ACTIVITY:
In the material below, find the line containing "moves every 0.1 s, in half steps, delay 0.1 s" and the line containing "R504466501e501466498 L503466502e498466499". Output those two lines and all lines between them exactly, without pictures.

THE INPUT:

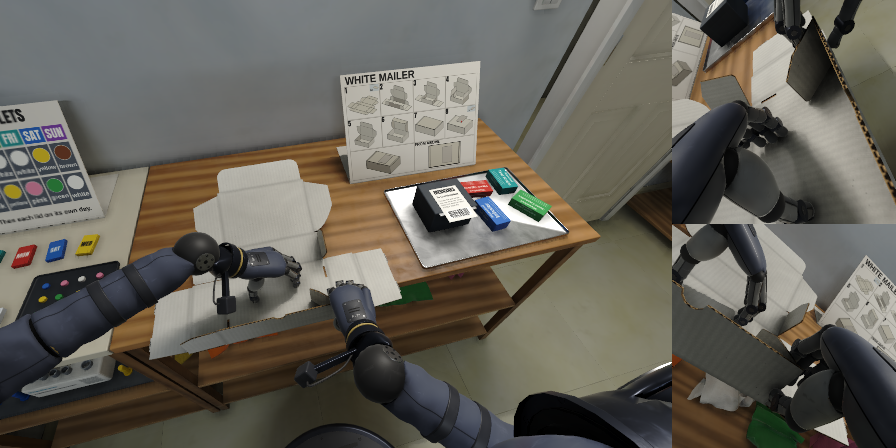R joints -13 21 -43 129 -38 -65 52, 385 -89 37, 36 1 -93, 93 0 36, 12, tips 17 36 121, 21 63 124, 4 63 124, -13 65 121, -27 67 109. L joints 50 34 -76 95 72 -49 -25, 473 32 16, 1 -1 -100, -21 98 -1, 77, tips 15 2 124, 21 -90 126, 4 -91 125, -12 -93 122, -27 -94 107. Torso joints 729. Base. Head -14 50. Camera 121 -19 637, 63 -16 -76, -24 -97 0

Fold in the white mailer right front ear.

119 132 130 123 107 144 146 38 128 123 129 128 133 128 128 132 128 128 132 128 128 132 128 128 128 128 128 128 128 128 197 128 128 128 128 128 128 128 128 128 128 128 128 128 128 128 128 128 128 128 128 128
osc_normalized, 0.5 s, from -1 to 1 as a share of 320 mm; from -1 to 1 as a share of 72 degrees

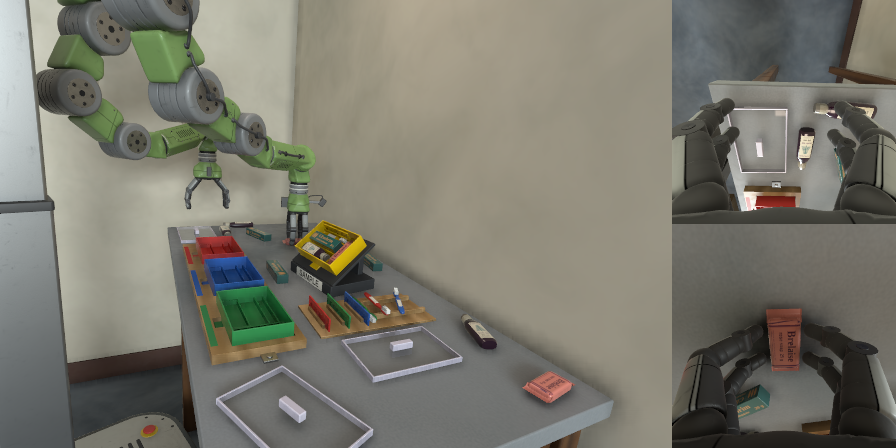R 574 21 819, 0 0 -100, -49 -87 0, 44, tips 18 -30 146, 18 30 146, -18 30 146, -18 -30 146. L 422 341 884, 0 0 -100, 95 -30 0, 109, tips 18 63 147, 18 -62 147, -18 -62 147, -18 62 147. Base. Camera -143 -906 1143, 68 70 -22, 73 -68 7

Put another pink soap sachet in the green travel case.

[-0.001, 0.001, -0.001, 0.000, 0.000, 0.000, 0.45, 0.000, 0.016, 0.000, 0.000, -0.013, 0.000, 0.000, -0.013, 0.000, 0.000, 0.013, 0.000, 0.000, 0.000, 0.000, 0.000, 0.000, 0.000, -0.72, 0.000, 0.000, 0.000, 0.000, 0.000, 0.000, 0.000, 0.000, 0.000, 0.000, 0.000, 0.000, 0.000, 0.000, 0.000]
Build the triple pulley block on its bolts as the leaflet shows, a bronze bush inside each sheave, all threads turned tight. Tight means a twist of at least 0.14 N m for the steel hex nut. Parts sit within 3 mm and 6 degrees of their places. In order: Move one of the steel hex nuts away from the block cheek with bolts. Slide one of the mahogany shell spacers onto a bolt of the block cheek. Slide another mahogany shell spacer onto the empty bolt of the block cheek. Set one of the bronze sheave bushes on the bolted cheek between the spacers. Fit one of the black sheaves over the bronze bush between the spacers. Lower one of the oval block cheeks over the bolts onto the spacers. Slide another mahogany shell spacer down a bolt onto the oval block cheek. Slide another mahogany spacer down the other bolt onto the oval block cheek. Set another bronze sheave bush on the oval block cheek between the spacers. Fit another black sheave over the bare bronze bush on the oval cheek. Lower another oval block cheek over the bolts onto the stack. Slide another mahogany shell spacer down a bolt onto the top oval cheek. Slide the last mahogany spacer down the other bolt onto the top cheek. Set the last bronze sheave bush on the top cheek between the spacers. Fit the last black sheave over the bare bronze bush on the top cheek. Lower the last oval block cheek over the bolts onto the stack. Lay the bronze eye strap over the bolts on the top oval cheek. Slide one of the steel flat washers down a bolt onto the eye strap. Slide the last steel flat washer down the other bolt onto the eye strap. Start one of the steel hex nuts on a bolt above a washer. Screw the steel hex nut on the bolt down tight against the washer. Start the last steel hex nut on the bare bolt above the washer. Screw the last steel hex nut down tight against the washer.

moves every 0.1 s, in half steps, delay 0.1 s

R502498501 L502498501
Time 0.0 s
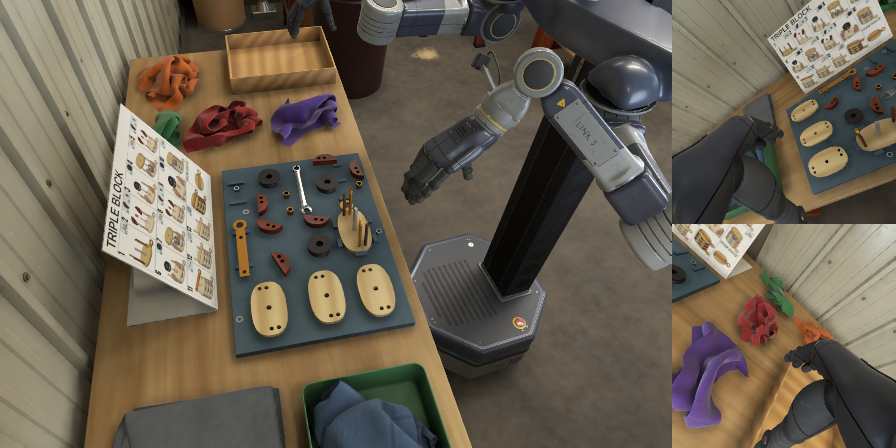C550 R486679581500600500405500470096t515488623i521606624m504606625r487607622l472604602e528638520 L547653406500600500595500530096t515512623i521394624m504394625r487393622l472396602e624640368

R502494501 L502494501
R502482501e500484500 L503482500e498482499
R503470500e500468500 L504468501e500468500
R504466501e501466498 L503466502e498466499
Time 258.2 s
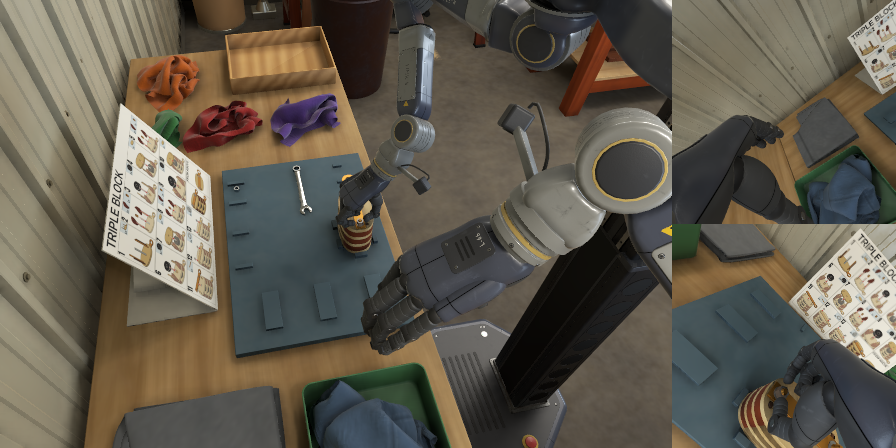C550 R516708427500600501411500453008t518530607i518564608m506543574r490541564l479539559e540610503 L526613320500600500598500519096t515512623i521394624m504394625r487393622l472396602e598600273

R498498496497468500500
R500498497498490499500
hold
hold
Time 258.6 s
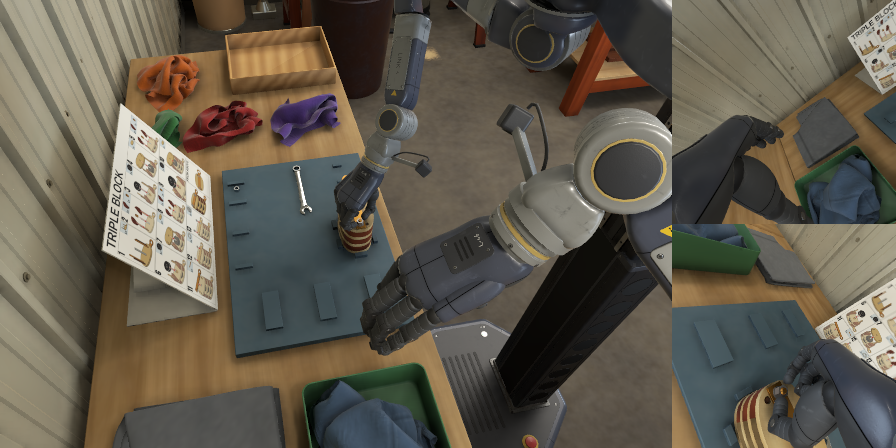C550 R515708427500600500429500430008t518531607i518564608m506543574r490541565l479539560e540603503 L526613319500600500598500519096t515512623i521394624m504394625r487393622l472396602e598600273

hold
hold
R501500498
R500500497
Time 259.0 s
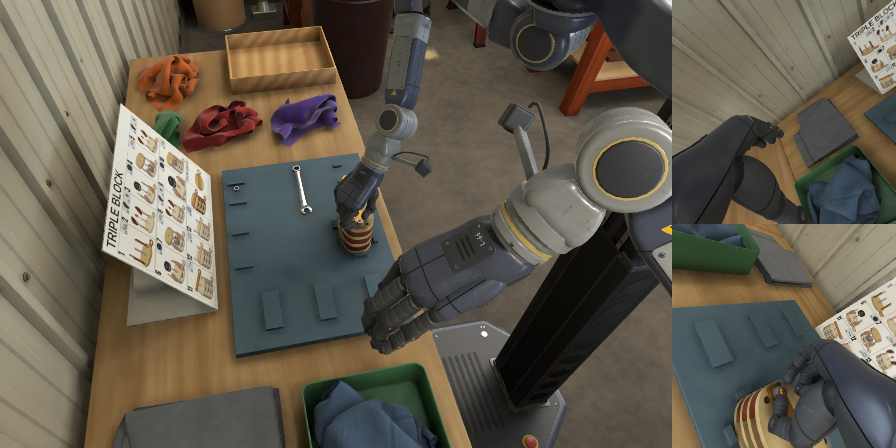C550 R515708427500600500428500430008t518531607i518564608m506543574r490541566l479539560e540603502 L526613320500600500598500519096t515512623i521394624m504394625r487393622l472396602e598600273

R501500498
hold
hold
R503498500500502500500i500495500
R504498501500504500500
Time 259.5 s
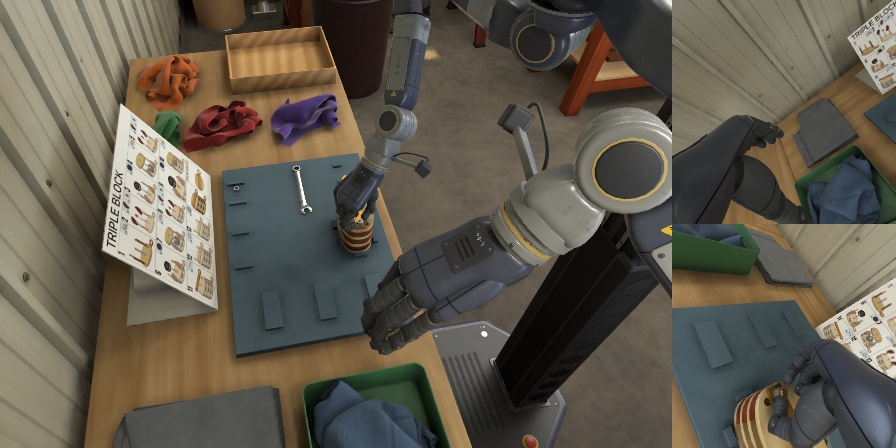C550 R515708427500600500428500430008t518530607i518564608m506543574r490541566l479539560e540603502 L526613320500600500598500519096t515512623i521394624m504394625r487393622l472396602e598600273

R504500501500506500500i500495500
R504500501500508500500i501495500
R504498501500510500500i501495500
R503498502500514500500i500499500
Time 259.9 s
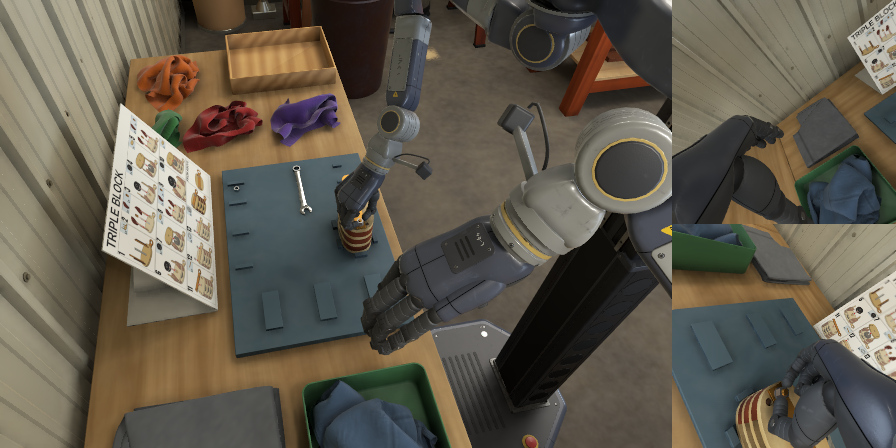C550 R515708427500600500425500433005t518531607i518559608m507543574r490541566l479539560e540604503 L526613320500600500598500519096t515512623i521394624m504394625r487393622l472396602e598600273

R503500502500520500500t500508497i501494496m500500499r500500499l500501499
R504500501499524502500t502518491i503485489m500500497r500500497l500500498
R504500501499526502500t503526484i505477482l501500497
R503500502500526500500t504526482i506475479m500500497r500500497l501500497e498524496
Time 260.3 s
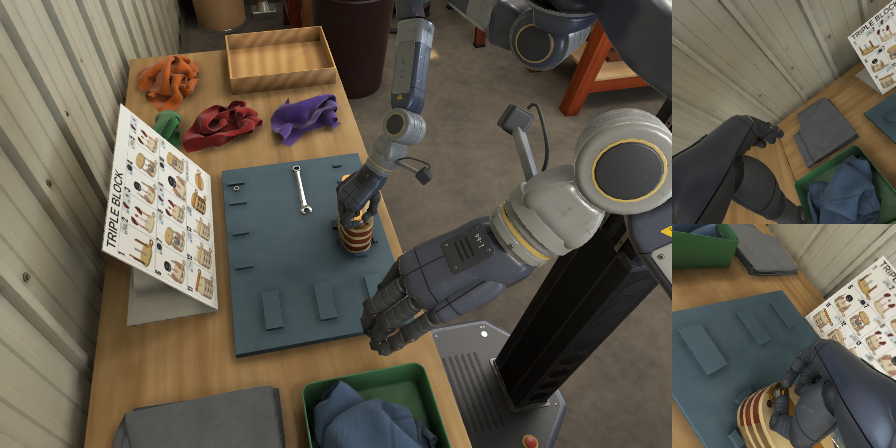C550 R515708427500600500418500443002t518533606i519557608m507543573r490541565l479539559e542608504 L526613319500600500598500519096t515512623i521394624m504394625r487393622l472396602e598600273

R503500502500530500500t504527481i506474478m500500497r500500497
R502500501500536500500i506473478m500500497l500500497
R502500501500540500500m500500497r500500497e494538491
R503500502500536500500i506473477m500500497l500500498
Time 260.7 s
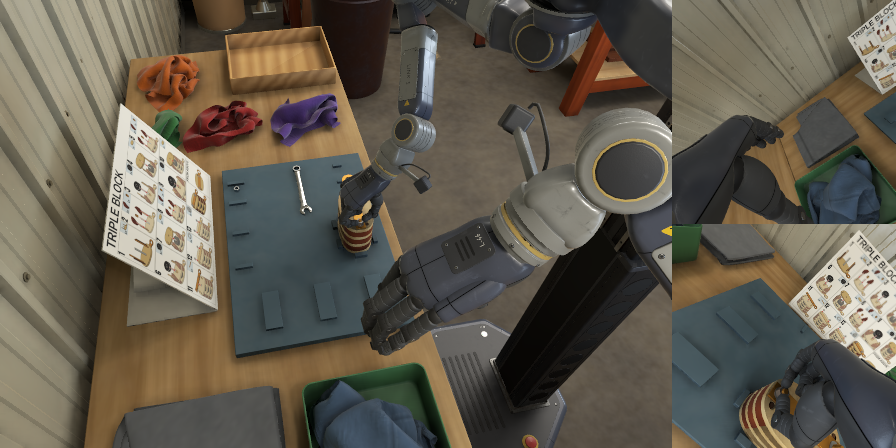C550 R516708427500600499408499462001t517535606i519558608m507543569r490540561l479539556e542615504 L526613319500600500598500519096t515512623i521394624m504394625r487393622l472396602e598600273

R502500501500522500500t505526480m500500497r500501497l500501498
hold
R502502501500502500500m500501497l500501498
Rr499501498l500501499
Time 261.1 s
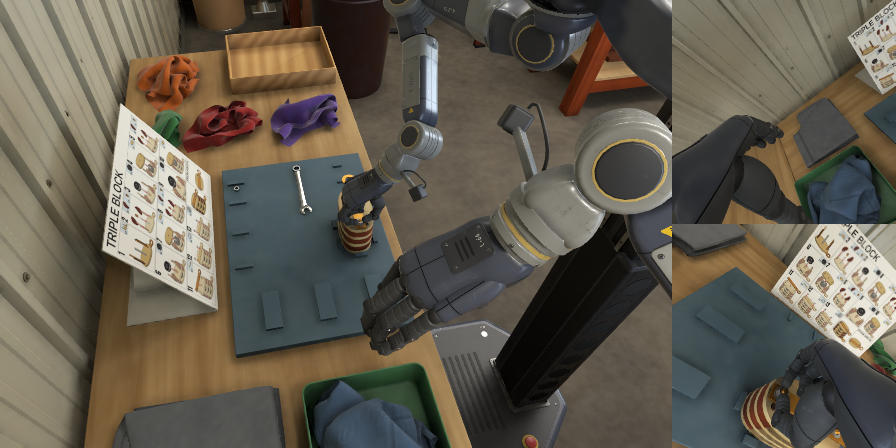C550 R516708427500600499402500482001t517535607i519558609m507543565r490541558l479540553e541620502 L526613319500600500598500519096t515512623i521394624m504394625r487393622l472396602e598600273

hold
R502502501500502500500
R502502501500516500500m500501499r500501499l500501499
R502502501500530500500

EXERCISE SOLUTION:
moves every 0.1 s, in half steps, delay 0.1 s

R502498501 L502498501
Time 0.0 s
C550 R486679581500600500405500470096t515488623i521606624m504606625r487607622l472604602e528638520 L547653406500600500595500530096t515512623i521394624m504394625r487393622l472396602e624640368

R502494501 L502494501
R502482501e500484500 L503482500e498482499
R503470500e500468500 L504468501e500468500
R504466501e501466498 L503466502e498466499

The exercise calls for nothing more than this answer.